Через семь часов копия документов была вручена в Мюнхене представителю ЦРУ президентом БНД.

Назавтра — по той же цепи — редактору Доле было предложено оплатить издержки за неопубликование комментария Мари Кровс о том, что «в Гаривасе взрывоопасная ситуация» и что «если лидеры революции не называют имен тех, кто намерен свергнуть Санчеса, то не потому, что не могут или ни хотят этого сделать, а лишь в связи с тем, что ждут нужного времени — удобного и целесообразного для такого рода заявления».

"Активность групп, породненных с концерном Дигона, — заключала Кровс, — не может не быть связана с надеждой на то, что в Гаривасе к власти придут новые люди, более «покладистые» и «трезво» оценивающие традиционную роль северного соседа и его государственные, а также и деловые интересы. Один из молодых майоров сказал мне в заключение беседы: «Продержавшись пару месяцев, мы надолго сохраним власть; в противном случае нас ждет катастрофа».

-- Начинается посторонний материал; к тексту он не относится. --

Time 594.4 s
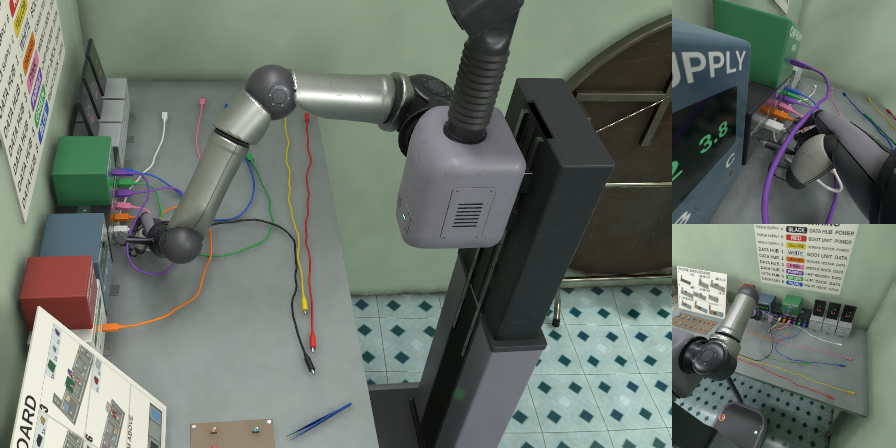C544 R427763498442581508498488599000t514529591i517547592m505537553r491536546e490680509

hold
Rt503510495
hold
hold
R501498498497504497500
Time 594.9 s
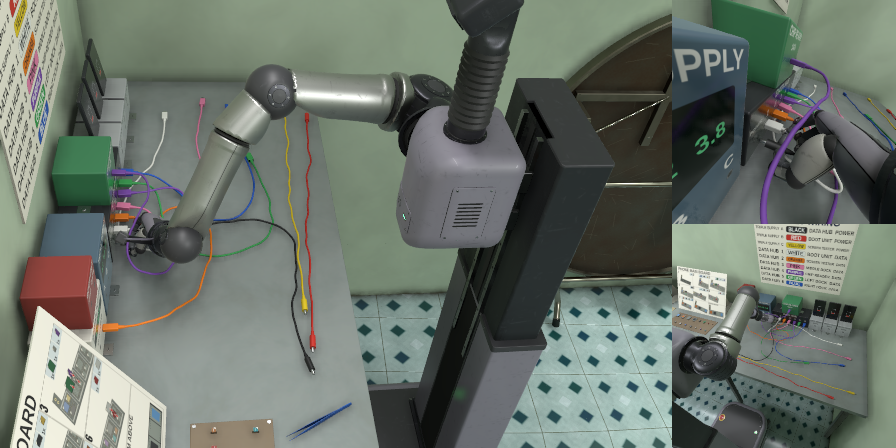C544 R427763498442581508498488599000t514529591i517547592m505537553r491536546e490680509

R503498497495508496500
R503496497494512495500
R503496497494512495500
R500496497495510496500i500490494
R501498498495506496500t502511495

Мари Кровс обратилась в те редакции, с которыми ранее поддерживала устойчивые контакты, но ее разговоры теперь фиксировались; рычаги давления на редакторов были найдены заранее.

Ей ничего не оставалось как метаться в поисках той газеты или журнала, которые могли бы напечатать то, что она обещала Мигелю Санчесу.

6

11.10.83 (18 часов 23 минуты)

Дон Баллоне теперь день делил на три равные части; перед завтраком он час плавал в бассейне, потом, выпив кофе, изучал телексы, поступавшие из его контор в Палермо, Риме, Милане, Вене, Марселе, Никосии, Хайфе, Каире, Гонконге, Далласе и Майами, отправлял указания, диктуя их своему стенографисту в присутствии адвоката Доменико Ферручи; без консультации с Ферручи он не предпринимал ни одного шага; затем просматривал отклики мировой прессы на новинки кино, сам, не доверяя никому, подбирал досье на ведущих актеров; изучал данные, поступившие с бирж; прежде всего интересовался «скачками» цен на серебро — исходный материал в производстве кинопленки; после этого анализировал сообщения из Южной Америки — там его интересовала земля, он носился с проектом создания своего «Лас-Вегаса»; генерал Стреснер, «пожизненный президент» Парагвая, был на связи; старый диктатор понимал, что пополнить казну фашистского режима без привлечения иностранных туристов невозможно, необходима индустрия; впрочем, Дон Баллоне как-то заметил адвокату Ферручи, что «Стреснер слишком одиозен, лучше бы завязать хорошие связи с Уругваем, там вроде достигнута стабильность»; после этого он спускался на второй этаж обедать, как правило, вместе с Ферручи; порой приглашали продюсера Чезаре — из безвестного администратора, работавшего на съемках, он вырос — с подачи Дона Баллоне — в крупнейшего европейского кинобосса, имел двадцать четыре прекрасных кинотеатра в Милане, Неаполе, Риме, Париже, Токио и Нью-Йорке, финансировал талантливую молодежь, понимавшую толк в бизнесе и киноделе (главный закон мафии — преемственность, ставка на тех, кого вытащил из дерьма, те не предадут); раза два в месяц приезжал личный духовник Дона Баллоне, при нем не подавали ни мяса, ни вина; его визиты падали на понедельник, именно этот день у Дона Баллоне был разгрузочным, он ел яблоки и пил соки, ничего больше.

После часового отдыха возле бассейна Дон Баллоне выходил на яхте в море; радиостанция была оборудована по последнему слову техники, связь со всем миром отлажена, шифр надежен.